Самое тяжелое ранение, с которым мне в тот день пришлось иметь дело как врачу отряда, было у товарища Сильероса. Пуля разбила ему плечо, пробила легкие и застряла в позвоночнике. Состояние больного было крайне тяжелым. Я дал ему успокаивающие средства и перевязал грудь. Это было единственное, чем я мог ему помочь. Двух тяжело раненных товарищей — Леаля и Сильероса — было решено оставить на попечение врача вражеского гарнизона. Я попрощался с ними, стараясь не выдавать свою тревогу за них. Они заявили, что предпочитают умереть среди своих, что будут сражаться до последнего дыхания. Но выхода не было. Их пришлось оставить в казарме вместе с ранеными батистовцами, которым мы тоже оказали первую помощь.
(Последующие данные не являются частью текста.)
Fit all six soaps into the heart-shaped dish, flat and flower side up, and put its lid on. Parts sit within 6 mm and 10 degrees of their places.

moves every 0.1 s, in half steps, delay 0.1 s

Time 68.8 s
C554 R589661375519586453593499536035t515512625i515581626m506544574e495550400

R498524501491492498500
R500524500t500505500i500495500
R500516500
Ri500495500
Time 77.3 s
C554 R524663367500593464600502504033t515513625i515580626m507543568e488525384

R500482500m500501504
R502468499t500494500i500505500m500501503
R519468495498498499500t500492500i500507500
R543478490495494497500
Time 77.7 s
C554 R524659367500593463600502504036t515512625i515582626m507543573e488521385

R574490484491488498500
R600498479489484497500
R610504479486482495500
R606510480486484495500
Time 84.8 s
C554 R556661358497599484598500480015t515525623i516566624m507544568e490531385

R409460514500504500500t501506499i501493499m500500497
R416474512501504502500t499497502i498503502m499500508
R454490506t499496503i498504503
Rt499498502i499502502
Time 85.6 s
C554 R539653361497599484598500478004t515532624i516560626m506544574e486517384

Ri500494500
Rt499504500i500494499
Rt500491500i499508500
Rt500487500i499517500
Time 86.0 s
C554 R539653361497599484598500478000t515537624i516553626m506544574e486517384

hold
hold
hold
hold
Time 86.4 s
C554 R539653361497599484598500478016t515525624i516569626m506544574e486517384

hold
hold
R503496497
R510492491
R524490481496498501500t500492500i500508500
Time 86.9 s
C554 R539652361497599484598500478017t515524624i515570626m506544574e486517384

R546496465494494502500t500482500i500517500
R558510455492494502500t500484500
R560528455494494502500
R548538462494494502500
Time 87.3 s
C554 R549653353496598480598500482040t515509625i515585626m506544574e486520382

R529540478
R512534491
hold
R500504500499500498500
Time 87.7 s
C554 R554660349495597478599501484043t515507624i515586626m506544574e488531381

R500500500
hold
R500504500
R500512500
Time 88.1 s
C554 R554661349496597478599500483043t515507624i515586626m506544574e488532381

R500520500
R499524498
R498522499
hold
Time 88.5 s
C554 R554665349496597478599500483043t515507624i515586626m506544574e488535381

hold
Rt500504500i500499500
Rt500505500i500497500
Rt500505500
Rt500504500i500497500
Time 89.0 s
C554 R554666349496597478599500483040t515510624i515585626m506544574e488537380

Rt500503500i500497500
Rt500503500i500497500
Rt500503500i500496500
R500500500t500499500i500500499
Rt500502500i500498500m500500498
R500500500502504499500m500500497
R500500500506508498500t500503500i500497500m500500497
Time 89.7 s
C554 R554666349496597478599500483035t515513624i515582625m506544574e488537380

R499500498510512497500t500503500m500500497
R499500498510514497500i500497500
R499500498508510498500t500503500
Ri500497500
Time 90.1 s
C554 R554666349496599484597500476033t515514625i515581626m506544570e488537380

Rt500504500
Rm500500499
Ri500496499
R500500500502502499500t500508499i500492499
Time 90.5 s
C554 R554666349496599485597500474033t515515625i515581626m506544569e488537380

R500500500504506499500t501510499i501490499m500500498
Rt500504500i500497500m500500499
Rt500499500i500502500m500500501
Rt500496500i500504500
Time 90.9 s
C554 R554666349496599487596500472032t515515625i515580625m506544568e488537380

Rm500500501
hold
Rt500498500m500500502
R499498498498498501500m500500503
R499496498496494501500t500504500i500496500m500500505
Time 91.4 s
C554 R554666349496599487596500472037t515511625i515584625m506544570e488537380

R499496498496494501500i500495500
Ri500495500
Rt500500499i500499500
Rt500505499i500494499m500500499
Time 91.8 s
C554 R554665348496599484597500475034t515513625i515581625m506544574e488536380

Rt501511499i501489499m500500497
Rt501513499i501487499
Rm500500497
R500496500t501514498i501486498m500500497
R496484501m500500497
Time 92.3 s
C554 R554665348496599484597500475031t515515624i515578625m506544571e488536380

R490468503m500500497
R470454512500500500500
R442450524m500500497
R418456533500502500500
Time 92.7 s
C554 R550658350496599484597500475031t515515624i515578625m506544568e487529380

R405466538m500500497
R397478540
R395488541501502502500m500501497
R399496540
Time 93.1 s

Нагрузив один из грузовиков снаряжением и медикаментами, мы отправились в горы. Быстро добрались до наших баз, оказали помощь раненым и похоронили погибших у поворота дороги».
Взвод Крессенсио не участвовал в штурме, он охранял дорогу на Чивирико. Там бойцы взвода поймали нескольких батистовских солдат, пытавшихся спастись бегством.
Когда подвели итоги боя, оказалось, что повстанцы потеряли убитыми и ранеными 15 человек, а противник — 19 человек ранеными и 14 убитыми.
Для повстанцев бой за Уверо явился переломным моментом. После него окреп боевой дух отряда, еще сильнее стала вера в победу. Победа при Уверо определила судьбу мелких гарнизонов противника, расположенных у подножия Сьерра-Маэстры. В короткое время эти гарнизоны были уничтожены.
Среди отличившихся в бою при Уверо был повстанец Хуан-Виталио Акунья Нуньес (друзья звали его Вило), который впоследствии под псевдонимом Хоакина будет сражаться с Че в горах Боливии и погибнет там.
Бой при Уверо еще раз показал, что этот аргентинец-астматик обладал природными качествами, бойца: смелостью, хладнокровием, молниеносной сообразительностью. Недаром «профессор» партизанских наук Байо считал его своим лучшим учеником. Но то было в теории, а теперь это подтвердила практика.
Однако бой для Че не был самоцелью. Каликсто Моралес так характеризует Че-бойца: «Для него бой был всего-навсего частью работы. После того как смолкнут выстрелы, даже в случае победного исхода боя, нужно продолжать работу. Нужно подсчитать потери, составить военную сводку и список трофеев. Только это. Никаких митингов. Никаких торжеств. Лишь иногда, спустя несколько дней, мы собирались вечерами, чтобы потолковать о бое. Даже и эту беседу он использовал для того, чтобы указать на ошибки, отметить, что было сделано плохо, подвергнуть детальному анализу прошедшие событии».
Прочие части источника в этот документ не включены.